In addition to having the desired pixel, the intermediate buffer also tracks two flags to signal the properties of that pixel. Bit 7 indicates foreground/background priority. If set, this sprite pixel has background priority. Bit 6 indicates the pixel belongs to sprite 0 (so that checks for sprite-0 hit can be made with the approprate BG pixel during rendering).

by hap on 2006-08-11 (#16137)

Then how do you handle MMC2/4 CHR bankswitching when fetching sprites? And is it possible to have an accurate MMC3/6 IRQ counter?

Quote:
In addition to having the desired pixel, the intermediate buffer also tracks two flags to signal the properties of that pixel. Bit 7 indicates foreground/background priority. If set, this sprite pixel has background priority. Bit 6 indicates the pixel belongs to sprite 0 (so that checks for sprite-0 hit can be made with the approprate BG pixel during rendering).
Sounds familiar, I'm using something similar, got the idea from you over a year ago.
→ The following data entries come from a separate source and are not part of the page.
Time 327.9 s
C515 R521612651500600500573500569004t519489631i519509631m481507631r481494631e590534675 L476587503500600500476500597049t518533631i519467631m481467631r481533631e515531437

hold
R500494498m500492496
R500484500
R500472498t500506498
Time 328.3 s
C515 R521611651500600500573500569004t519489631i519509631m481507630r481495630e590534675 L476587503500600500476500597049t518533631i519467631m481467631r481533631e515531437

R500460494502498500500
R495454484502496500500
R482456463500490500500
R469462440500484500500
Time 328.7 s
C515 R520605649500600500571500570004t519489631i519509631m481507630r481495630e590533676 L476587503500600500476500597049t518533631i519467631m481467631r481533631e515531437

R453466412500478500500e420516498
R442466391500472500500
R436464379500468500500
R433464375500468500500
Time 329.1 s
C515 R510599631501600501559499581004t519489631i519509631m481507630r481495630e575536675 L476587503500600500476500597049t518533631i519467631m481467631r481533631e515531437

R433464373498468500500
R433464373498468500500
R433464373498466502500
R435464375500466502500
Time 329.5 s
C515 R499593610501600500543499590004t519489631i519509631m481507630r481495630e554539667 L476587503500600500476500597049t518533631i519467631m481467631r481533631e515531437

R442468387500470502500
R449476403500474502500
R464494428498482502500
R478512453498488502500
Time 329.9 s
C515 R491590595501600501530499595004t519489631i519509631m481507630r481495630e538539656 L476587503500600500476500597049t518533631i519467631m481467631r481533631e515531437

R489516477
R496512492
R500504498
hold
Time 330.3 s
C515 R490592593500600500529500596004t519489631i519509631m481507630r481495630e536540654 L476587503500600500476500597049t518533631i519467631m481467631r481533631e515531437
You reminded me I forgot to credit you for it.

by Disch on 2006-08-11 (#16139)

hap wrote:
Then how do you handle MMC2/4 CHR bankswitching when fetching sprites?
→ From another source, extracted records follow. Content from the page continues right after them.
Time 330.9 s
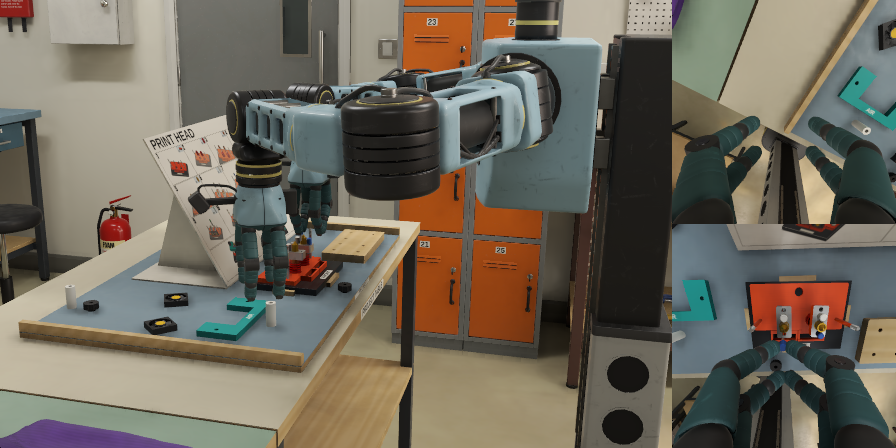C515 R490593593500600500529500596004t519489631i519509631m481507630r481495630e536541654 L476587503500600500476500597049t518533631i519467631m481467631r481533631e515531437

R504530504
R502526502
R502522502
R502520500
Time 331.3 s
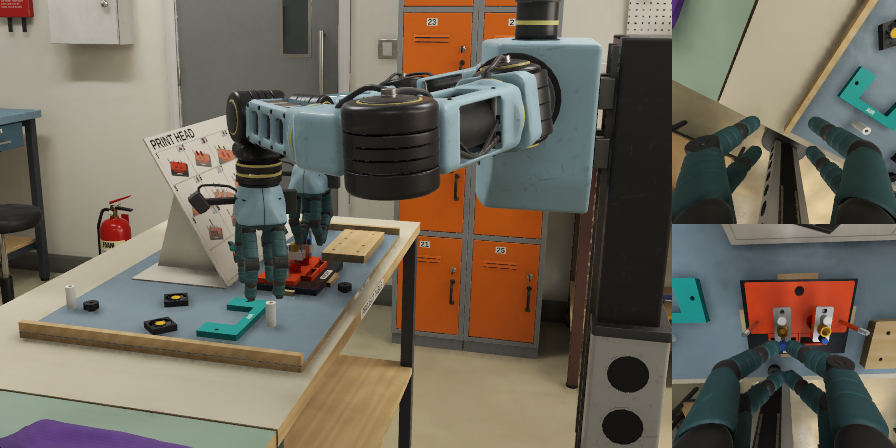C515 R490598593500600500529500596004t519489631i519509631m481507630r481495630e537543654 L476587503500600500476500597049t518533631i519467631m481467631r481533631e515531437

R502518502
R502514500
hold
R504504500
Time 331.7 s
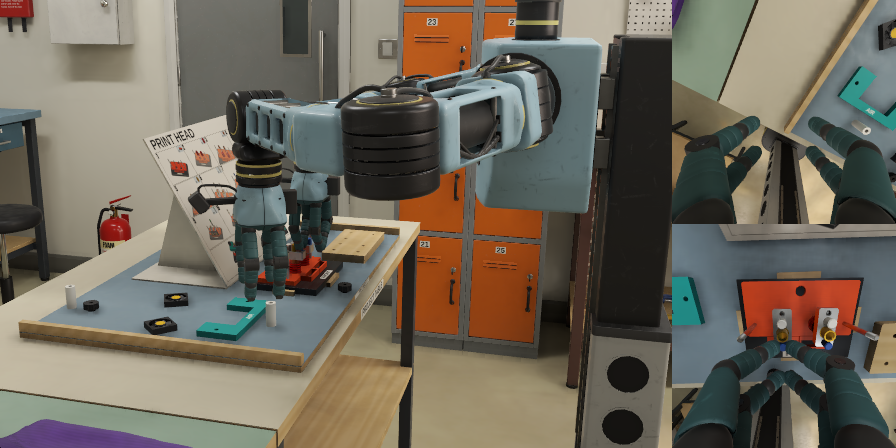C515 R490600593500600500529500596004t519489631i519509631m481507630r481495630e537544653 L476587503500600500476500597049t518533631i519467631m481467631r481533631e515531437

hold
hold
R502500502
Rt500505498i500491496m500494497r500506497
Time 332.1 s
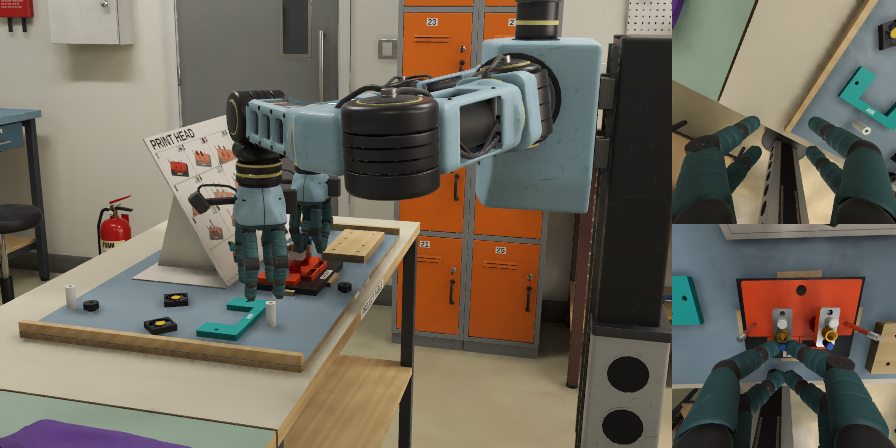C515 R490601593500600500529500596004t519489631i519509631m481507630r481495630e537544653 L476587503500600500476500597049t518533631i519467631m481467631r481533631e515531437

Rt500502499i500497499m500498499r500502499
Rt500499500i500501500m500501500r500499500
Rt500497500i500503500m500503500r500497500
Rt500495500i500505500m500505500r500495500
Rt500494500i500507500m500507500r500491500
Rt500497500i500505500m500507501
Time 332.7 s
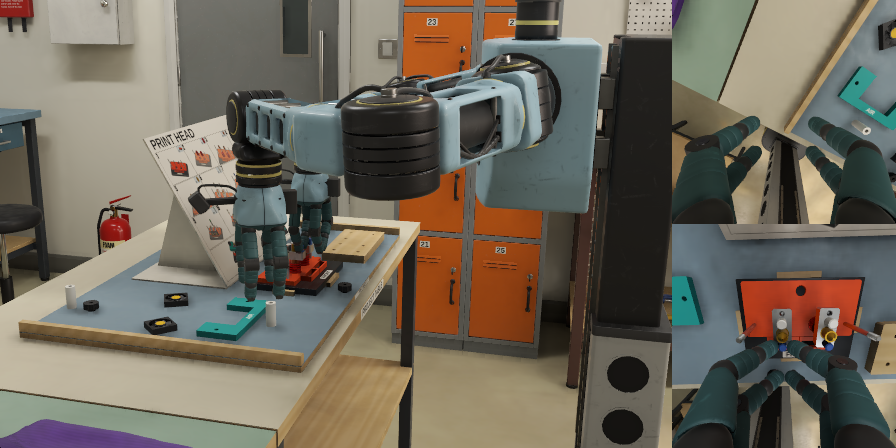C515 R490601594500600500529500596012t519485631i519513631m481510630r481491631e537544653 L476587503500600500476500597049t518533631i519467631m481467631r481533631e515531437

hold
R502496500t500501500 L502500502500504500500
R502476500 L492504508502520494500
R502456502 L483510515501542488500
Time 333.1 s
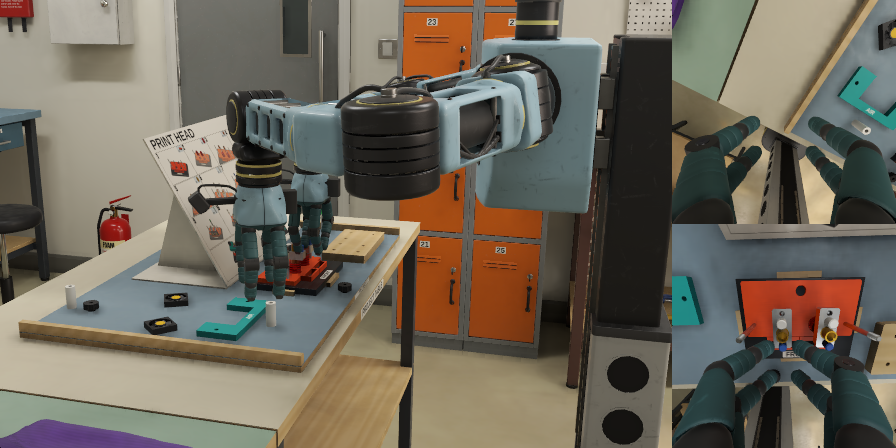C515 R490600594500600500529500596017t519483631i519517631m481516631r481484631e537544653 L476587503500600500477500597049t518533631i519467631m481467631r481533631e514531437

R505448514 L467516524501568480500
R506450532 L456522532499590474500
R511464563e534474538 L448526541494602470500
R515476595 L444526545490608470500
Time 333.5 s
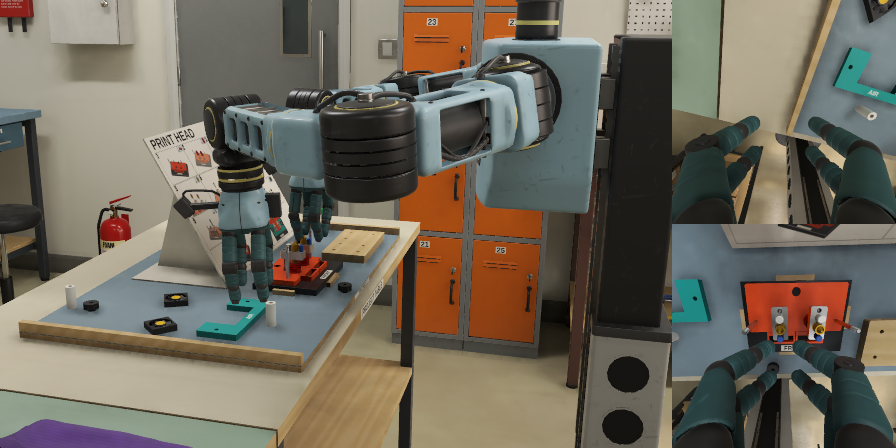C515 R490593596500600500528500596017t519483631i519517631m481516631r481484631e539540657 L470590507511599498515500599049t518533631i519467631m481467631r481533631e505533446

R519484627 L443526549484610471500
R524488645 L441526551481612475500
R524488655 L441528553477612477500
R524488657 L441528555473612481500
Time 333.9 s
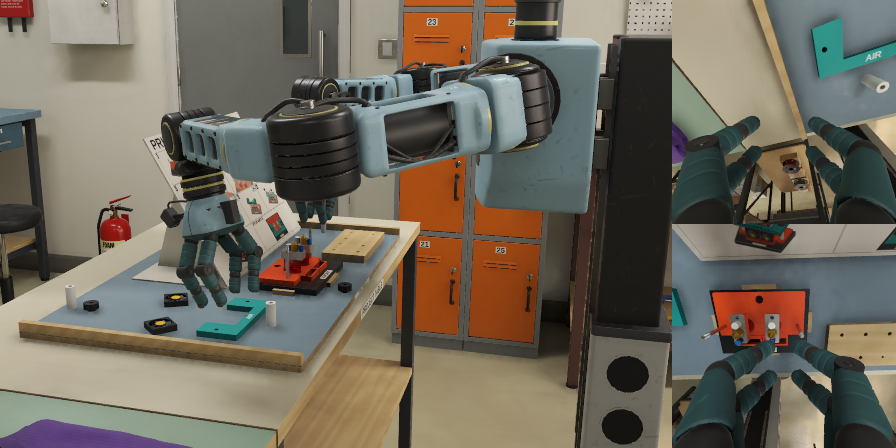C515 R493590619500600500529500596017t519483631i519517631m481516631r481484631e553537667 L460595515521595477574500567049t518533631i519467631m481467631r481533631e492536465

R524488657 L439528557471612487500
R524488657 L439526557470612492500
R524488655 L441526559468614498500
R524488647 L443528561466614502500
That'd be done where the sprites are fetched for the next scanline. After I put the sprite pixels in the intermediate buffer I simply check which tile was loaded and if it was $FD/$FE, I notify the mapper.

Code:
if(MprMMC2Latch && (count < 8) && (tl >= 0xFD) && (tl <= 0xFE))
(this->*MprMMC2Latch)(nSpCHRPage,tl == 0xFE);

(the "count < 8" thing is so that it will only swap if this is one of the first 8 sprites being rendered -- since I have the option to not limit drawing to 8 sprites per scanline, I wouldn't want additional sprites to mess with the CHR page)

Quote:
And is it possible to have an accurate MMC3/6 IRQ counter?

Sure -- since I keep my IRQ counter tracking events in their own way (completely unrelated to how the PPU emu is running).
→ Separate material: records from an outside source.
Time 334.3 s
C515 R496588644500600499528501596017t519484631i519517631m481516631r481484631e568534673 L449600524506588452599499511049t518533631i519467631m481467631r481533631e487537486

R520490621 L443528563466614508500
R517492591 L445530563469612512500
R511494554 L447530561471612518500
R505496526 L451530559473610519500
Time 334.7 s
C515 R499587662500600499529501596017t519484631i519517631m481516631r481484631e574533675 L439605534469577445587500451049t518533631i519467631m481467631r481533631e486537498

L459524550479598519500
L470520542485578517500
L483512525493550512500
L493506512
I did a basic outline of my method in another thread if you're interested:

http://nesdev.com/bbs/viewtopic.php?t=1822

The code IS pretty atrocious though, and very hard to follow. But if you are interested I could upload it for you.

Quote:
Sounds familiar, I'm using something similar, got the idea from you over a year ago. You reminded me I forgot to credit you for it.

Hah. Don't worry about crediting me for an idea. Man if I credited every person I got a coding idea or technique from, I'd have a 10 page list.

by hap on 2006-08-11 (#16151)

Quote:
I did a basic outline of my method in another thread if you're interested
I've read it now, it's at a higher level than what I have: a function call for ever PPU read, and if MMC3 is used, overriding them by setting a few functionpointers to its IRQ handler.

by Disch on 2006-08-11 (#16159)

hap wrote:
I've read it now, it's at a higher level than what I have: a function call for ever PPU read, and if MMC3 is used, overriding them by setting a few functionpointers to its IRQ handler.

How do you predict upcoming IRQs with that method? It sounds like you'd have to constantly be keeping the CPU and PPU in sync (sloooooooow).

by Quietust on 2006-08-11 (#16162)

Disch wrote:
hap wrote:
I've read it now, it's at a higher level than what I have: a function call for ever PPU read, and if MMC3 is used, overriding them by setting a few functionpointers to its IRQ handler.

How do you predict upcoming IRQs with that method? It sounds like you'd have to constantly be keeping the CPU and PPU in sync (sloooooooow).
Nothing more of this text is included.